Is Grass an Invasive Species? Examples and Control

The grass family (Poaceae) is one of the largest and most widespread plant groups on Earth. Asking whether “grass” is an invasive species does not have a simple answer. While thousands of grass species are native and beneficial, a small subset of non-native grasses has become highly problematic invaders globally. These specific species disrupt natural processes, fundamentally altering landscapes in ways that affect both ecology and economics. The distinction lies in understanding the difference between a plant simply growing in a new place and one that actively causes harm.

What Makes a Plant an Invasive Species

The term “invasive species” is a specific ecological designation that goes beyond merely being non-native. A plant is classified as invasive only if it meets two strict criteria: it must be alien to the ecosystem, and its introduction must cause environmental or economic harm. Many non-native grasses were introduced intentionally for agriculture or forage, but only a fraction become truly invasive.

A species that is non-native but causes no discernible harm is considered “naturalized.” Naturalized species can persist in a new environment without displacing native flora or fauna. The harmful impact of an invasive grass is measured by its ability to outcompete native species for resources, leading to a reduction in biodiversity. This ecological disruption often manifests as vast, single-species stands, known as monocultures, which limit habitat for native wildlife and pollinators.

Examples of Highly Invasive Grasses

Several non-native grasses have become notorious for their invasive behavior across North America. Cheatgrass (Bromus tectorum), originally from Europe and Asia, is one of the most widespread and damaging annual grasses in the western United States. It displaces native perennial grasses and is known primarily for its ability to dramatically alter fire regimes.

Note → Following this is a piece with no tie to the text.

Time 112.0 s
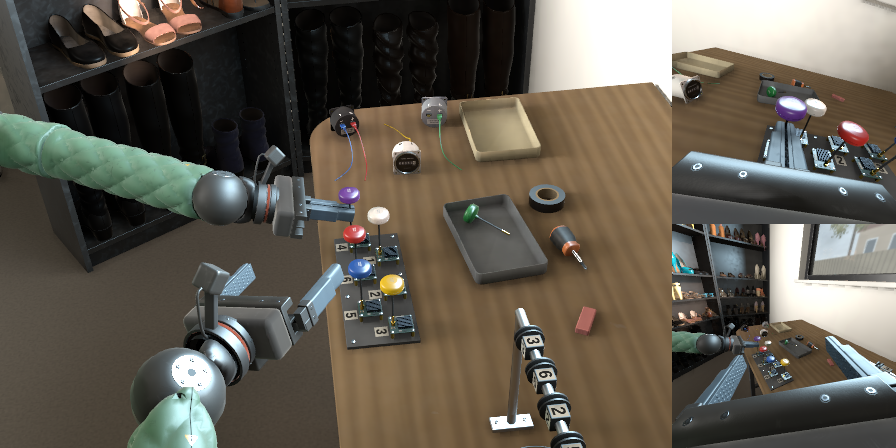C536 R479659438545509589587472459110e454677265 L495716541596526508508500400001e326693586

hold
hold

Johnson Grass (Sorghum halepense), a perennial species introduced from the Mediterranean, was often used for livestock forage. This grass is difficult to control due to its robust root system and resistance to certain herbicides, allowing it to choke out crops and native plants. In the American Southwest, Buffelgrass (Cenchrus ciliaris), an African grass, was introduced for cattle ranching. It now grows in dense stands that shade out other species and consume large amounts of water, causing substantial ecological damage.

Biological Traits Contributing to Grass Dominance

The success of invasive grasses stems from traits that give them a competitive advantage over native species. Many invasive grasses exhibit faster growth rates and high photosynthetic efficiency, allowing them to capture resources quickly. They often have a different phenology, germinating earlier and staying green later, which extends their growing season beyond that of native plants.

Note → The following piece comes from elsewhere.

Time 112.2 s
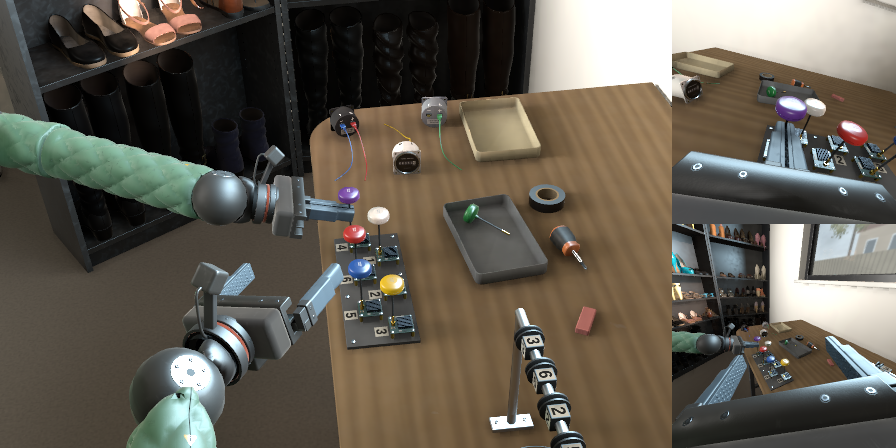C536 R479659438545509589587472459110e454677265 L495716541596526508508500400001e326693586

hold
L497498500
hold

Invasive grasses spread effectively both by seed and vegetatively through extensive root structures. Perennial species like Johnson Grass and Smooth Brome develop aggressive underground rhizomes and stolons, allowing them to rapidly colonize large areas. Annual grasses, such as Cheatgrass, produce vast quantities of viable seeds that build up a large seed bank, ensuring continuous re-establishment after disturbance.

A key destructive trait is altering the natural fire cycle, known as the grass/fire cycle. Cheatgrass is a fine-fuel annual that dries out early, creating a continuous layer of highly flammable material. This increases the frequency and intensity of wildfires, which kill native perennial plants and shrubs. The invasive grass quickly recovers from its persistent seed bank, dominating the post-fire landscape. Some invasive grasses also employ allelopathy, releasing chemical compounds that inhibit the growth of surrounding native plants.

Strategies for Control and Ecosystem Restoration

Controlling invasive grasses requires an integrated approach, often referred to as Integrated Pest Management (IPM), which combines multiple strategies over a sustained period. The ultimate goal is not just to eliminate the invasive grass, but to restore a healthy, functioning ecosystem.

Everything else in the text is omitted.